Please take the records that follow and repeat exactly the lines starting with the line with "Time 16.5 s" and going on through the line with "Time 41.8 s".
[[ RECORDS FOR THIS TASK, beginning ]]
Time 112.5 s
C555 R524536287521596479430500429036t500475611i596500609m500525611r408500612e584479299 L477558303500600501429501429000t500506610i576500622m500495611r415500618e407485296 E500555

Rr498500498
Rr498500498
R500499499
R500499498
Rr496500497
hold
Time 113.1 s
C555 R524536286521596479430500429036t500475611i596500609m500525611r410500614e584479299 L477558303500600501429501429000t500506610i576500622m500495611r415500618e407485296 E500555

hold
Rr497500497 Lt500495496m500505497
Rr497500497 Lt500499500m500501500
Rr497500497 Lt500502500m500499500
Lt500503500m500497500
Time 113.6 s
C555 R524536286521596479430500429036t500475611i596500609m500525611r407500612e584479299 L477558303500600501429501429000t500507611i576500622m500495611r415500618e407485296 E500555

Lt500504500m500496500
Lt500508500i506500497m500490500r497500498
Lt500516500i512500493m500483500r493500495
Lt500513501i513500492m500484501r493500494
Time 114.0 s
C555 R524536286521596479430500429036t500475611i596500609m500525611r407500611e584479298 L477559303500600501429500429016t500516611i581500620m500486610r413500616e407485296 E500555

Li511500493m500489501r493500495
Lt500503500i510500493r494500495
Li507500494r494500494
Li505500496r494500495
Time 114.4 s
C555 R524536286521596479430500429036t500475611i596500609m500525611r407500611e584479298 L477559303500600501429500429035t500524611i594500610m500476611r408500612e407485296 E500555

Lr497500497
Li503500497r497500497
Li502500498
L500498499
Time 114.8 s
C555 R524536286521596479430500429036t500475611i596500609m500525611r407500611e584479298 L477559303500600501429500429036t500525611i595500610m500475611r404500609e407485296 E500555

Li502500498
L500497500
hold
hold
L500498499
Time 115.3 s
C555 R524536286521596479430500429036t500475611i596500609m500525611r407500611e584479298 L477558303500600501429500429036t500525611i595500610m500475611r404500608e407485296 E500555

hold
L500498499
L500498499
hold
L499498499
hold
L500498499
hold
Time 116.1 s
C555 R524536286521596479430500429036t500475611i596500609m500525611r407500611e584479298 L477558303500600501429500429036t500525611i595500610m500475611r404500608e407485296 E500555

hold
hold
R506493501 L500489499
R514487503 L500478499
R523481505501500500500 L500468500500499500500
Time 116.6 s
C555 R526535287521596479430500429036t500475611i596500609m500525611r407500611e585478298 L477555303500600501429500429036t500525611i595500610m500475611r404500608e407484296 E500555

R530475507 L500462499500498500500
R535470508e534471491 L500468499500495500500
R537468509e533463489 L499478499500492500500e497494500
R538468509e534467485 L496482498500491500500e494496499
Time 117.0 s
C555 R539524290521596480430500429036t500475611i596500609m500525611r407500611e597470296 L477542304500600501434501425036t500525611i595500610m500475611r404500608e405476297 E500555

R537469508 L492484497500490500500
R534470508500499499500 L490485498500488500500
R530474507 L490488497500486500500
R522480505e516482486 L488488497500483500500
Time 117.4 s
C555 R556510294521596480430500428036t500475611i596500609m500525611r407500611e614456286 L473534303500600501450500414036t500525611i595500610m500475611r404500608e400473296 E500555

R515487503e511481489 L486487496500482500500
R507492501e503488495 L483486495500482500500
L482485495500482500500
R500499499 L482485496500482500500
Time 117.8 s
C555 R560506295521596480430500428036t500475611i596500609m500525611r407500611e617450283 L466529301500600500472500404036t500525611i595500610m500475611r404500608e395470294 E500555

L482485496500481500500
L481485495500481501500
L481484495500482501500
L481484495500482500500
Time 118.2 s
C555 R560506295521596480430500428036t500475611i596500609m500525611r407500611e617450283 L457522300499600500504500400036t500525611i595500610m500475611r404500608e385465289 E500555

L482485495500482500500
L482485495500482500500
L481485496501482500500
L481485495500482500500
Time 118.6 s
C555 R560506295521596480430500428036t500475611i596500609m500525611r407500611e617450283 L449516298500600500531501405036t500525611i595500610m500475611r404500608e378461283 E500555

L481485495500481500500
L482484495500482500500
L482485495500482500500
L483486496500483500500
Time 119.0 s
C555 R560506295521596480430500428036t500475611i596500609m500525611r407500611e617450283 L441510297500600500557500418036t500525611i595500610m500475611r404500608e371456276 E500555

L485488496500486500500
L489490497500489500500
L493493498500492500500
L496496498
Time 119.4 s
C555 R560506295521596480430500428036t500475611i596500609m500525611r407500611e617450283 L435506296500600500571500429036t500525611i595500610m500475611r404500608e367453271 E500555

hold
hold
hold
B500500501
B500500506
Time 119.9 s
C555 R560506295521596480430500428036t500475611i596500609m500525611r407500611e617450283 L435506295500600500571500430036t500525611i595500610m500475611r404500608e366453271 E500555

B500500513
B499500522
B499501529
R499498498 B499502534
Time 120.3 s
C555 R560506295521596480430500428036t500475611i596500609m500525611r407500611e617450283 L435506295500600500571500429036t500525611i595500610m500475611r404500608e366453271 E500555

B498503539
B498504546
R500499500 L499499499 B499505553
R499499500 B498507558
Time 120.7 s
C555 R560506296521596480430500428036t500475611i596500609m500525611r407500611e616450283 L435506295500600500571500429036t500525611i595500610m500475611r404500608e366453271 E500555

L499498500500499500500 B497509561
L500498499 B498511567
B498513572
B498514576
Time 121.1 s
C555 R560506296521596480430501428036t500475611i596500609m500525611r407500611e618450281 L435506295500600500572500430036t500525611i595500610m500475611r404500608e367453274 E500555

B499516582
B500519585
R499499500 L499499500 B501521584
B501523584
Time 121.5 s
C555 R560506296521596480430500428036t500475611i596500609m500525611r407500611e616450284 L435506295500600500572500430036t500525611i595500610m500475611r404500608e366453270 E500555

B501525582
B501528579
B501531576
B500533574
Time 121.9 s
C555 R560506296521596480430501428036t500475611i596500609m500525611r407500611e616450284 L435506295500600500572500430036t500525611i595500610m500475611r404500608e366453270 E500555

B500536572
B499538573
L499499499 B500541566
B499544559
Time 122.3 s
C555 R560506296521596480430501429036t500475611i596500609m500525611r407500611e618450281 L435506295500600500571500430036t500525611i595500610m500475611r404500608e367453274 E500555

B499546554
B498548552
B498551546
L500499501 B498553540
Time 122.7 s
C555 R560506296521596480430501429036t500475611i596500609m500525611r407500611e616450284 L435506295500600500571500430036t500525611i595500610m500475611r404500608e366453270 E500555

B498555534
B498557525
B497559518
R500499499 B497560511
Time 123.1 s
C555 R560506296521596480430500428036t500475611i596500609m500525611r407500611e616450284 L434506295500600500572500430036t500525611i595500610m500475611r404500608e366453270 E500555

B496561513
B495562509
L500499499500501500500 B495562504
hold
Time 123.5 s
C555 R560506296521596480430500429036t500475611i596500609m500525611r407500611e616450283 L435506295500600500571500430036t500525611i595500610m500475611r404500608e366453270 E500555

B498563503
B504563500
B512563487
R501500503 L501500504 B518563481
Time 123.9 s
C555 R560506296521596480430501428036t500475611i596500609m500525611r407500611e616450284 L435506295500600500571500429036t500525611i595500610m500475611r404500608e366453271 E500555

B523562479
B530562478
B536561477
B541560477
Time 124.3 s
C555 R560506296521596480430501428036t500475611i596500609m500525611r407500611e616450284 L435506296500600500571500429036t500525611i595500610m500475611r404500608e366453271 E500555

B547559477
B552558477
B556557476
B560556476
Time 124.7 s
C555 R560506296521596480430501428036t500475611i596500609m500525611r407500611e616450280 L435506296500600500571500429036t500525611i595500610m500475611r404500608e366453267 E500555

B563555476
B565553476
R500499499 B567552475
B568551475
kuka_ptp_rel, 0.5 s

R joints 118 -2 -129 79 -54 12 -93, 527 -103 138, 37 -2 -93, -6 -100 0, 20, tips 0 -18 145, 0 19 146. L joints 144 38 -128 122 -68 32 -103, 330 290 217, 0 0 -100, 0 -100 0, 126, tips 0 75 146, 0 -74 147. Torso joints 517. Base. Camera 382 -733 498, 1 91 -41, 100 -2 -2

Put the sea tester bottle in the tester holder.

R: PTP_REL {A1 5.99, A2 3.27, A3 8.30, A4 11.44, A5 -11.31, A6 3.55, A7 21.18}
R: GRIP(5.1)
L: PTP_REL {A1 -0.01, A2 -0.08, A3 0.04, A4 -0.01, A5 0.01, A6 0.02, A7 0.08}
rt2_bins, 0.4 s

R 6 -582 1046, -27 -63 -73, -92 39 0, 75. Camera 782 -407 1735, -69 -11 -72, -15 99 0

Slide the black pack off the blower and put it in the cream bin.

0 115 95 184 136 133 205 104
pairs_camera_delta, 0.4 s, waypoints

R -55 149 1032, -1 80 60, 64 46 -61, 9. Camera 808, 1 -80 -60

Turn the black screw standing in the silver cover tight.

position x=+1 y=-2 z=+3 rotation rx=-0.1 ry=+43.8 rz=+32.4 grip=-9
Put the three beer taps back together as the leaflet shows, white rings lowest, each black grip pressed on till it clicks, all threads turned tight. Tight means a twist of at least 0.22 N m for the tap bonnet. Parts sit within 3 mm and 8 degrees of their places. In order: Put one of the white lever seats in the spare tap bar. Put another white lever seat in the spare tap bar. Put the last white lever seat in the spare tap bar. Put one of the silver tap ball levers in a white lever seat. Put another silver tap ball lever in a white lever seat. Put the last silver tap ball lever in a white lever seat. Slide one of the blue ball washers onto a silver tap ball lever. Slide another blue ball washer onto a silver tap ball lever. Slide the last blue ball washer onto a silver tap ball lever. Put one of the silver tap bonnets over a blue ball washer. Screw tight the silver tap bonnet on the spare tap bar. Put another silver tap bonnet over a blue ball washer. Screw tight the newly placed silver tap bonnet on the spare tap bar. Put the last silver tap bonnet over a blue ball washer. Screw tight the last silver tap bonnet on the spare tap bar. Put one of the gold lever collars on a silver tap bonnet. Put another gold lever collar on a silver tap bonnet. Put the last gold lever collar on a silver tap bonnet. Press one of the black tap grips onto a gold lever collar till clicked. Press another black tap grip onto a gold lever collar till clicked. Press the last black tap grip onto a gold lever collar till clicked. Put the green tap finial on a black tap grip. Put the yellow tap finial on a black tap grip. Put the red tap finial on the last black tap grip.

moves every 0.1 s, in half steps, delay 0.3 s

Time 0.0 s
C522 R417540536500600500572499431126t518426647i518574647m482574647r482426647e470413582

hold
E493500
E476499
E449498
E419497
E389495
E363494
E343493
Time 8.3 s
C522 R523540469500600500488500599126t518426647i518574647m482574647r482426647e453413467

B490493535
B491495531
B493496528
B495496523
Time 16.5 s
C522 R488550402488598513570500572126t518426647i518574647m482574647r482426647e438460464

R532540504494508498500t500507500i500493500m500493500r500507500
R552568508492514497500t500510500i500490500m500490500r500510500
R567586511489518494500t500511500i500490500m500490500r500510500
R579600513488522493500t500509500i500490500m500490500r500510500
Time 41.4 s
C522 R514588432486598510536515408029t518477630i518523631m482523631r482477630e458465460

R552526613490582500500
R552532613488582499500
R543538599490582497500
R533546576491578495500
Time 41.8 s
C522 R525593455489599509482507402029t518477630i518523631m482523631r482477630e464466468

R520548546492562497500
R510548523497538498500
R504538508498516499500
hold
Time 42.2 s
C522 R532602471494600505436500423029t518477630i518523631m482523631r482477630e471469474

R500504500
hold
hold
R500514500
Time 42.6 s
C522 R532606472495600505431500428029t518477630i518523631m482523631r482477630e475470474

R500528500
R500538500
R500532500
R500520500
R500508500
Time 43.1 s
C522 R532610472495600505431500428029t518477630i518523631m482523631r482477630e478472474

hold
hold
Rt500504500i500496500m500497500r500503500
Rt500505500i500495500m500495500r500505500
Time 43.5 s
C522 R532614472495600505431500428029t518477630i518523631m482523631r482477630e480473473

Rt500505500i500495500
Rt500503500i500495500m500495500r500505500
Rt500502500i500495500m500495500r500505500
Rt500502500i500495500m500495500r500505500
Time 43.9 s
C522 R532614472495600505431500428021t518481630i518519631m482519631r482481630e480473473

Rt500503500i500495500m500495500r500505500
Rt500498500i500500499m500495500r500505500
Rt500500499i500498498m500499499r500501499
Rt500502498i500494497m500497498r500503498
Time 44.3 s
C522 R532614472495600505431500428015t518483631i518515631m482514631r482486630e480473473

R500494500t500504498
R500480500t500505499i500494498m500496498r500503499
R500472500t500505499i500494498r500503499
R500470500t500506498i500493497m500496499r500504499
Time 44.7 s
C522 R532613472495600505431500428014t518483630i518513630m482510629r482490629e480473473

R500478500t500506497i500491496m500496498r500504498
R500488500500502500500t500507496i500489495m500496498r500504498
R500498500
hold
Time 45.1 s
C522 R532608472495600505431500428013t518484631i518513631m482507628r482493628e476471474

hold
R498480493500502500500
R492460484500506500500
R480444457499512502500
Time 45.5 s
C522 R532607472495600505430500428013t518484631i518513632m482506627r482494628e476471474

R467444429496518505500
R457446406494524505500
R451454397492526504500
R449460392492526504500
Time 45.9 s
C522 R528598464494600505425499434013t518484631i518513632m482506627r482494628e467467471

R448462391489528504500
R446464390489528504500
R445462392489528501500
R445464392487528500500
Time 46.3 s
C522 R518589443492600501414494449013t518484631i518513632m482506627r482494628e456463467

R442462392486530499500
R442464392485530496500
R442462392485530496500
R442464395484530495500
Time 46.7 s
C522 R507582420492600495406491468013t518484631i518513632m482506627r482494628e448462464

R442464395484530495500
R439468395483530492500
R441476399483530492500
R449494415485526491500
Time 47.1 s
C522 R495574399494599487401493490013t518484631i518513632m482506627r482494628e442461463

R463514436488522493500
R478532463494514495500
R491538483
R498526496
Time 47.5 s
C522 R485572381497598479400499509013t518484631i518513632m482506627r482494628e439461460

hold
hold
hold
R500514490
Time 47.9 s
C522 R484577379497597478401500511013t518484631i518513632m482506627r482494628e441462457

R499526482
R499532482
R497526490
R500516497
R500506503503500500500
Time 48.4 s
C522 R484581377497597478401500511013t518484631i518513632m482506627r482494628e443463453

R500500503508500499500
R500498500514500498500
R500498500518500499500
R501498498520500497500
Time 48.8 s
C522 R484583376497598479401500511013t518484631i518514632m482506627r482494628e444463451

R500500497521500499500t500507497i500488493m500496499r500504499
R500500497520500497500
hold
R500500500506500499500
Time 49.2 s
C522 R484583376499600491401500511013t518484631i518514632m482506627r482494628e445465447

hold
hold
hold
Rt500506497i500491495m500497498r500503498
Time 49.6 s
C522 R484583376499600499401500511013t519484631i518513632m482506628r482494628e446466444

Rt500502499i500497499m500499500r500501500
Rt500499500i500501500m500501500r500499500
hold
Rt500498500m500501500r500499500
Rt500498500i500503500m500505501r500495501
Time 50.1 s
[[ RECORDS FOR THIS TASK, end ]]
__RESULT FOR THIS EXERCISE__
Time 16.5 s
C522 R488550402488598513570500572126t518426647i518574647m482574647r482426647e438460464

R532540504494508498500t500507500i500493500m500493500r500507500
R552568508492514497500t500510500i500490500m500490500r500510500
R567586511489518494500t500511500i500490500m500490500r500510500
R579600513488522493500t500509500i500490500m500490500r500510500
Time 41.4 s
C522 R514588432486598510536515408029t518477630i518523631m482523631r482477630e458465460

R552526613490582500500
R552532613488582499500
R543538599490582497500
R533546576491578495500
Time 41.8 s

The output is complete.